Snow: “Hanging up? Whatever are you talking about?”
Heathcliff: “…Ah. There’s a phone over there.”
Heathcliff pointed towards a small desk that had been tucked away in the far corner of the room.
Akira: “Is there someone on the other end of the line…? Who?”
Owen: “What, you really can’t make a single guess?”
Owen: “Maybe I just wanted to get revenge on the guy who tampered with my body without getting my permission first — all by forcing him to listen to the sound of his old friend’s voice as it trembled with distress.”
Speaking to us as though we were merely toys he’d grown tired of playing with, Owen then walked right out of the room.
Shylock: “…It couldn’t be…”
His face quickly changing colour, Shylock rushed over to the desk and picked up the receiver.
Shylock: “Murr.

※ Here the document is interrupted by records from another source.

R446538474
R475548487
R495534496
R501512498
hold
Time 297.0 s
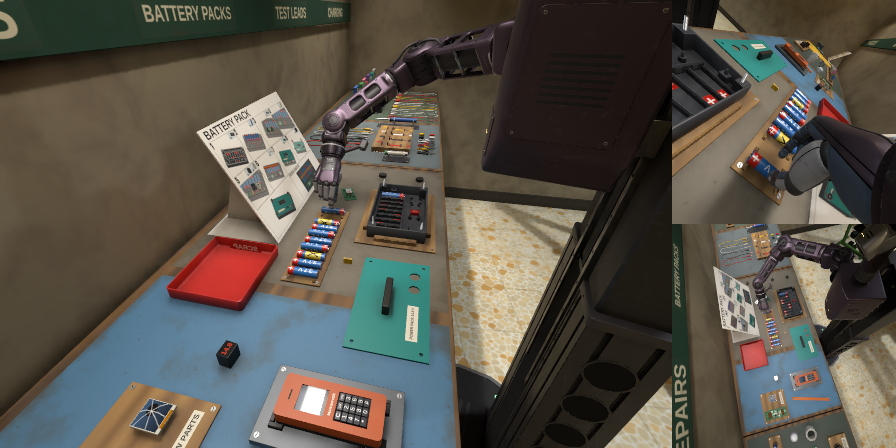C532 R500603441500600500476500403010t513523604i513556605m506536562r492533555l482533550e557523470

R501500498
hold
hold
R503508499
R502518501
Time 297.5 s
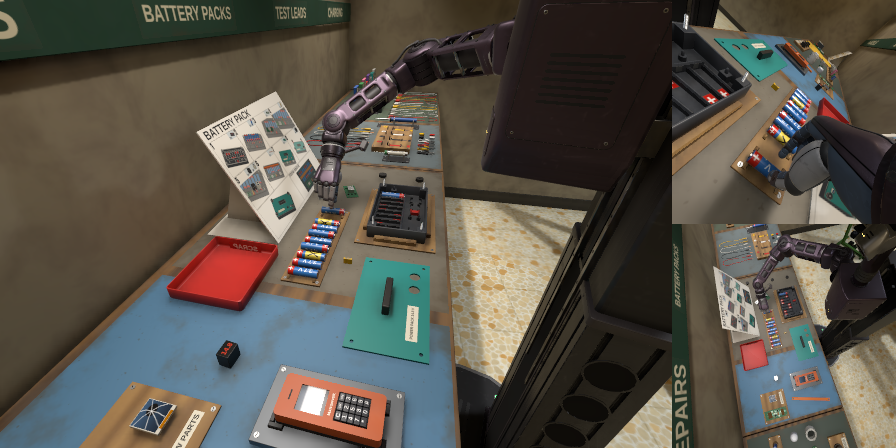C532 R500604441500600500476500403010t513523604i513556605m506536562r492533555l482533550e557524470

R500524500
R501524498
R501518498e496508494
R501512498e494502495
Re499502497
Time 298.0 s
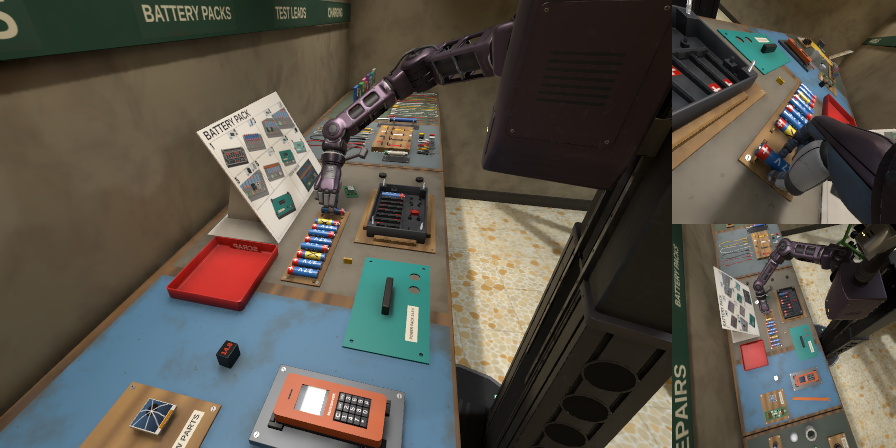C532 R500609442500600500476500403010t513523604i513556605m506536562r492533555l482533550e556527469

Is that you?”
Intelligent-Sounding Man: “Hi there, Shylock.”
Intelligent-Sounding Man: “Even a magician who reveals the secrets behind his tricks needs to go about it a certain way, wouldn’t you agree? And now you know everything I still had yet to tell you.”
Shylock: “…Where are you right now?”
Intelligent-Sounding Man: “I can’t answer that question, I’m afraid. Let’s just say I’m in the middle of a game of tag.”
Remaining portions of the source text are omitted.